New York (United States). A wind of change is blowing through the American Museum of Natural History (AMNH) in New York. Its monumental entrance facing Central Park is no longer guarded by the statue of former President Theodore Roosevelt, his benefactor, which showed him on horseback dominating an African and a Native American. The long-maligned sculpture was removed earlier this year after intense controversy fueled by the escalation of the Black Lives Matter movement over the summer of 2020. Inside, a renovated gallery dedicated to Native American cultures from Pacific Northwest also wants to reorient the discourse of the museum towards more “Inclusion, Diversity and Equality”announced prelude of a revolution in progress.
Recounting the “lived experiences” of Native Americans
Le « Northwest Coast Hall » [voir ill.] is the oldest gallery in the museum. Inaugurated in 1899 by Franz Boas, a leading anthropologist at the time, it had changed little in appearance in almost a century. It took five years and 19 million dollars (18.1 million euros) to give it a new face, which visitors can discover since May 13: jointly designed by Peter Whiteley, curator in charge of northern ethnology -American at the museum, and Haa’yuups, head of the house of Takiishtakamlthat-h of the Huupa’chesat-h First Nation located on Vancouver Island in Canada, the new exhibition aims to focus on the “lived experiences” by indigenous peoples around the thousand or so objects it brings together.
In its day, Franz Boas’s presentation was considered a model of its kind, with an avant-garde discourse: whereas other museums, in particular the Smithsonian Institution, still characterized the Amerindian peoples as “savages”at “civilize”, Boas showed that these objects were the product of sophisticated civilizations. A supporter of “cultural relativism”, he argued that the beliefs and behaviors of a human group depended on its environment and that societies could therefore not be hierarchized. “It was quite revolutionary”, comments Peter Whiteley. Despite everything, the speech of the room, in places very paternalistic, had aged rather badly and needed to be updated.
Objects selected by the tribes themselves
The sixty-seven totem poles and monumental sculptures, essential social and religious emblems in the cultures of the Pacific Northwest, now stand out against the walls painted in a deep blue, supposed to evoke the landscapes of the azure fjords of the region. The original pavement of the long room has been preserved, but the eight alcoves and four corner galleries that once structured it have been completely opened up, making the passage from one section to the other much more fluid. The showcases have also been redesigned to accommodate objects of all kinds and sizes, the previous ones being too hollow, created mainly for the exhibition of hooks, Franz Boas’ hobby.
These objects, headdresses, baskets, dishes, ceremonial instruments or a large canoe carved from a trunk of red cedar suspended from the ceiling, are much more numerous and much more diverse than in the original presentation and had for the most have never been shown to the public. Many have been unearthed from museum storage by representatives of the ten nations whose cultures are represented. This is one of the salient features of this renovation: in addition to having called on an Amerindian curator, in the person of Haa’yuups, the museum wanted to associate with the design of each of the ten sections of the exhibition a group of experts and witnesses from the mentioned tribe.

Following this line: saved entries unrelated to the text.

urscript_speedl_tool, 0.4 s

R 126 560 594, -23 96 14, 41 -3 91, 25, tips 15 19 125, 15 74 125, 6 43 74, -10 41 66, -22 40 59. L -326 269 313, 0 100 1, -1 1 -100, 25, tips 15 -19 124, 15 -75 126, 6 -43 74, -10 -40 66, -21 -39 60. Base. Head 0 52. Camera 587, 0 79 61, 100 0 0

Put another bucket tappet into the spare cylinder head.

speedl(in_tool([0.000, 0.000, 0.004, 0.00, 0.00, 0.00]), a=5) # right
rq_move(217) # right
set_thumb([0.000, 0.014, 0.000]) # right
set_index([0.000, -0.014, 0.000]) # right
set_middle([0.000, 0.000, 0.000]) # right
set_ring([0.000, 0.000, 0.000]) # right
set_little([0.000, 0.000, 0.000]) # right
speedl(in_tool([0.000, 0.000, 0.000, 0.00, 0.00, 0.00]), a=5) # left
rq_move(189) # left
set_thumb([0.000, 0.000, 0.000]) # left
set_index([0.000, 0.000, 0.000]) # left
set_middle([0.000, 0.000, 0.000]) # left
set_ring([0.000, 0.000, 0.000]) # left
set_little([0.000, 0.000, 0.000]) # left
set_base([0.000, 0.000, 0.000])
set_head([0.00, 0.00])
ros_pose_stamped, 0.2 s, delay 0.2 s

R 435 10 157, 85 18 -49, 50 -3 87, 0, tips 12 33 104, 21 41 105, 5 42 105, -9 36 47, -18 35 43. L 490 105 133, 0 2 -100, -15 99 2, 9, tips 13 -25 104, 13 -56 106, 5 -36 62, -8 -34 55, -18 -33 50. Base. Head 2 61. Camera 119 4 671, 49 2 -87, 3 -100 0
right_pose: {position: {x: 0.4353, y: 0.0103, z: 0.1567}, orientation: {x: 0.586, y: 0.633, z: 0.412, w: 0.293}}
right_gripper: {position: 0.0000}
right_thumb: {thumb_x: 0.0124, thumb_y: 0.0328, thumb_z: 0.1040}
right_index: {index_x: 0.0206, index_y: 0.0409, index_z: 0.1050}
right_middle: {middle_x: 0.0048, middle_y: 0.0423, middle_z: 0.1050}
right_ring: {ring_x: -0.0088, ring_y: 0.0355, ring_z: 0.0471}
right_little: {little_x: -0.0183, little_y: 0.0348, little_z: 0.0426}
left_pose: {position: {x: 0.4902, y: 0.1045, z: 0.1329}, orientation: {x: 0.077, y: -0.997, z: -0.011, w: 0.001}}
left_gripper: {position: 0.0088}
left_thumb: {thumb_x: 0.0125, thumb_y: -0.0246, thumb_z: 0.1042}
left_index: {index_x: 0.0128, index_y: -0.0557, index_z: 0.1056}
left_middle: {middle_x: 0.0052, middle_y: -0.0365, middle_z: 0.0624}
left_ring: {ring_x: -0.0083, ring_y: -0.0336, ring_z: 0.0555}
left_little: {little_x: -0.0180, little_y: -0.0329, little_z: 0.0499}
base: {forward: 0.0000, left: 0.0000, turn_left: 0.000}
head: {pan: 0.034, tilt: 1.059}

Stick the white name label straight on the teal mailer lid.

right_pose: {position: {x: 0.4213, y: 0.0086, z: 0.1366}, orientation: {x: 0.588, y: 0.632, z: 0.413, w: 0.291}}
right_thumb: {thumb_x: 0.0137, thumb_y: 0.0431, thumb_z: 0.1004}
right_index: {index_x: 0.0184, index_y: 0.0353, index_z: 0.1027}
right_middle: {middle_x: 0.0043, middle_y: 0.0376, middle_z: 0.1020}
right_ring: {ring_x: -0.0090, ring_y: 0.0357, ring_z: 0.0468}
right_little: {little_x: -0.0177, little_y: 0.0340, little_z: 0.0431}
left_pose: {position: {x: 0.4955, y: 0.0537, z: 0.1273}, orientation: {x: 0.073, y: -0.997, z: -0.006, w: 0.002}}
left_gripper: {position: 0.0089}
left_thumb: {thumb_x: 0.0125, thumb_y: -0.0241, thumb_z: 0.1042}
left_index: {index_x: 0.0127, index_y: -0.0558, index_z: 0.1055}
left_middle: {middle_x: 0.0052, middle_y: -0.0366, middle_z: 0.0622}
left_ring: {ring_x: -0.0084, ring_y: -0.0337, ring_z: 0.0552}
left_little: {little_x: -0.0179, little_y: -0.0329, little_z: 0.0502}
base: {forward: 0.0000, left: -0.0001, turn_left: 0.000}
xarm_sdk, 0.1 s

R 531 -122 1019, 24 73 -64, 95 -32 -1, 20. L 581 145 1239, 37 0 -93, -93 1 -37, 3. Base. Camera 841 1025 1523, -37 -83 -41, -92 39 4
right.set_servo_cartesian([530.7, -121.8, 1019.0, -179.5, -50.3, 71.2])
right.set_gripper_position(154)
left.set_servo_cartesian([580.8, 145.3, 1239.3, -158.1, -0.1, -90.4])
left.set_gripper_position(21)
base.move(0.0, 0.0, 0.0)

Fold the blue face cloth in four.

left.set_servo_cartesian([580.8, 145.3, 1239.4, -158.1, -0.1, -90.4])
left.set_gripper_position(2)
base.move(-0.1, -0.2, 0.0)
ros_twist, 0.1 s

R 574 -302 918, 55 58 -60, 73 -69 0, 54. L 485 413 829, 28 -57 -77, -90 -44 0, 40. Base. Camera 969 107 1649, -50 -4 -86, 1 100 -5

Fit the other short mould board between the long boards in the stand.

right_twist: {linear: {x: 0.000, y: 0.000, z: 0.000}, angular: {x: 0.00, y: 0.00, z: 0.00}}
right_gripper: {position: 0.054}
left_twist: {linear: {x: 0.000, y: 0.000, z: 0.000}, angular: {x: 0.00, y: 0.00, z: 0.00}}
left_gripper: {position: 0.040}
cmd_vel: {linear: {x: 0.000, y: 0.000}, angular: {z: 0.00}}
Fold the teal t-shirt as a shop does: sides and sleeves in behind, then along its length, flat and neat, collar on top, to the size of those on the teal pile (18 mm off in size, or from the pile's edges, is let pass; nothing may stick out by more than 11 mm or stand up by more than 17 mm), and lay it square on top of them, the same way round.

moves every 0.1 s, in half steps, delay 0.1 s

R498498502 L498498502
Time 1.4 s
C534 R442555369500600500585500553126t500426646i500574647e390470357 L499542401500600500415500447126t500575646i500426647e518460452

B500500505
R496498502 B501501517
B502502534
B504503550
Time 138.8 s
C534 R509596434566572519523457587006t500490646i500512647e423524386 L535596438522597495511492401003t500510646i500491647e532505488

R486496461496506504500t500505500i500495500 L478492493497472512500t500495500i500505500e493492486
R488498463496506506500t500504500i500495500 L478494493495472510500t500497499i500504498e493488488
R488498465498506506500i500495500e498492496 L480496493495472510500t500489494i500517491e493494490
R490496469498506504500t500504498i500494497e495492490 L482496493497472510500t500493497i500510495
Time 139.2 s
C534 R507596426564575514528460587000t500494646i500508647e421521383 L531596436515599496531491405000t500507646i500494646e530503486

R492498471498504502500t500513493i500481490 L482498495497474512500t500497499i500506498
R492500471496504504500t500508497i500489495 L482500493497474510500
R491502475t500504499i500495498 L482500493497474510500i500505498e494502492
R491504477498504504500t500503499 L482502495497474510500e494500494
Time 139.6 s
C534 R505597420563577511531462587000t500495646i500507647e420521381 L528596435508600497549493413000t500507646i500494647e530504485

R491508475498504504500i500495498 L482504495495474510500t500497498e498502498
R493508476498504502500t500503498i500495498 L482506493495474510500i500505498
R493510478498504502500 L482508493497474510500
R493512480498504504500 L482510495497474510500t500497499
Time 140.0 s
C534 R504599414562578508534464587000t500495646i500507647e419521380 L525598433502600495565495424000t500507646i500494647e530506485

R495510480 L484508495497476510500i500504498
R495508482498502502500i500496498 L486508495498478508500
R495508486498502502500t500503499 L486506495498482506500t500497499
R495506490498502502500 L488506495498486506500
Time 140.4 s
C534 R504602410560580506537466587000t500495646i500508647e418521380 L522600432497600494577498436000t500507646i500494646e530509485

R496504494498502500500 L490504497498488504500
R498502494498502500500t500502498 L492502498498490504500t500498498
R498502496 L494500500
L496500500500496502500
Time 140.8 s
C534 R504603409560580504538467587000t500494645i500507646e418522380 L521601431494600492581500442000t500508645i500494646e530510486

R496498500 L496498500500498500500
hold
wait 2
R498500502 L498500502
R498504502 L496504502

The result is a presentation that emphasizes the spiritual and functional functions of the objects for the people who made them and who used them. Many cartels are written in the first person and give voice to Native Americans, in the form of testimonials or user manuals. Contextual inserts are ubiquitous throughout the gallery, which overflows with texts, images and videos offering so many opportunities for communities to share their perspectives, including the most critical ones, on their stories and their objects: the different forms of government repression of their culture is mentioned, as is the colonization of their land or even the theft of their objects for the benefit of museums. “I still believe that these objects belong to us”, indeed regrets Haa’yuups, who agreed to participate in the renovation project because he does not believe likely, in the short term, a large-scale restitution of these objects. It is however a recurring request from the tribes concerned: for many of their representatives, who came to discover the new gallery during a ceremony on May 4, to see these artefacts, to which they attribute spiritual power, confined in a museum see imprisoned. In a press release, the museum announced that it had opened discussions for a “limited restitution process”because that’s the whole paradox of this new gallery: how can you refuse to return the objects when so much emphasis is placed on their spiritual faculties, their role in the communities and the tumultuous history of their acquisition by the museum?